Firstly, the weekend’s Moto2 class saw injured outgoing champion Esteve ‘Tito’ Rabat returning to the grid for his final outing in the middle class. Though this year’s Moto2 champion’s title was already claimed by Frenchman Johann Zarco, this did little in impeding Spaniard Rabat from putting on a stellar performance in front of his home crowd.


Putting his recent injury behind him, Tito was able to clinch his final Moto2 race win after a thrilling and drama-filled race that was red-flagged in the opening laps following a multi-bike pile up in Turn 2. The race re-started and ran for 18 laps, with Rabat putting on a masterclass to clinch victory ahead of compatriot Alex Rins in second and Swiss rider Thomas Luthi in third.

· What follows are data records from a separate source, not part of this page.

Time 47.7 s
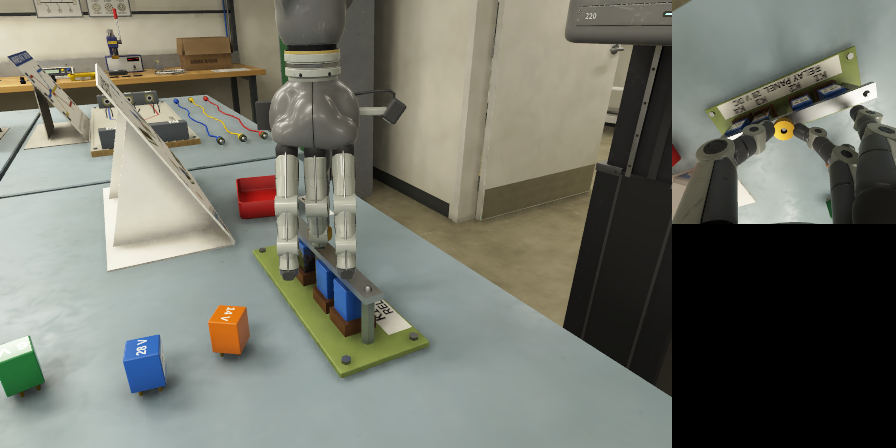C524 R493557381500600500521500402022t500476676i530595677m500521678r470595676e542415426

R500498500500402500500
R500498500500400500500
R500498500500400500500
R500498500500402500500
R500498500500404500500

Rabat ends the 2015 Moto2 season ranking in third overall after collecting 231 points before moving up into the MotoGP class next year. Ahead of him in second is Rins who collected 234 points whilst champion Zarco leads the standings with a comfortable lead after collecting a total of 352 points.


In the Moto3 class, the title would be decided down to the wire. All British rider Danny Kent needed to do was to score two points to secure the title. If Kent failed to do so, then title rival Miguel Oliveira would clinch the title if he scored the full 25 points from winning the race.


Portugal native Oliveira put on a stellar display of his race craft by winning the race, but alas, Kent’s ninth place finish was enough to see him crowned as the 2015 World Moto3 Champion. Kent has gone into the record books as the first British rider to win a world title in any of the three classes since the legendary Barry Sheene who last won the 500cc title in 1977.


Just six points separated Kent’s score 260 points against Oliveira’s haul of 254 points whilst Italian Enea Bastianini ranks third with 207 points.


Of course, all eyes were on the weekend’s much talked about premier MotoGP class finale race. Following the controversial Sepang Clash with Marc Marquez, championship leader Valentino Rossi had to start from the back of the grid with the slimmest of margins ahead of teammate and rival Jorge Lorenzo.


Nevertheless, the sold-out crowd in Valencia witnessed perhaps one of the finest moments from the living Italian riding legend as he picked off the grid one by one, lap by lap. Rossi could only settle with a fourth place finish by the day’s end, but it was clear he was the people’s champion thanks to his unrivalled race performance.


The weekend undoubtedly belonged to home hero Jorge Lorenzo. Astride the number 99 Yamaha, Lorenzo already had the advantage by starting in pole position ahead of the Honda duo of Marquez and Dani Pedrosa in second and third respectively. All Lorenzo had to do was defend himself from both his Honda-powered compatriots to claim victory and the title.


Despite a late-stage charge from both Marquez and Pedrosa, Lorenzo’s lead remained unchallenged all race long. With Rossi settling for fourth position, Lorenzo took his third MotoGP title in his career with the race win in front of his home crowd.


Just five points separated Lorenzo in first with 330 points from Rossi in second with his score of 325 points. Ousted world champion Marc Marquez, on the other hand ends the season in third with his haul of 242 points ahead of teammate Dani Pedrosa in fourth with his total haul of 206 points.


Though his tenth world title slipped away from him, Rossi remained upbeat and confident with his result. Surely, his stellar race performance has silenced both critics and doubters on whether he was deserving of the title following the incident in Sepang that has marred what has been a stellar year for the Italian.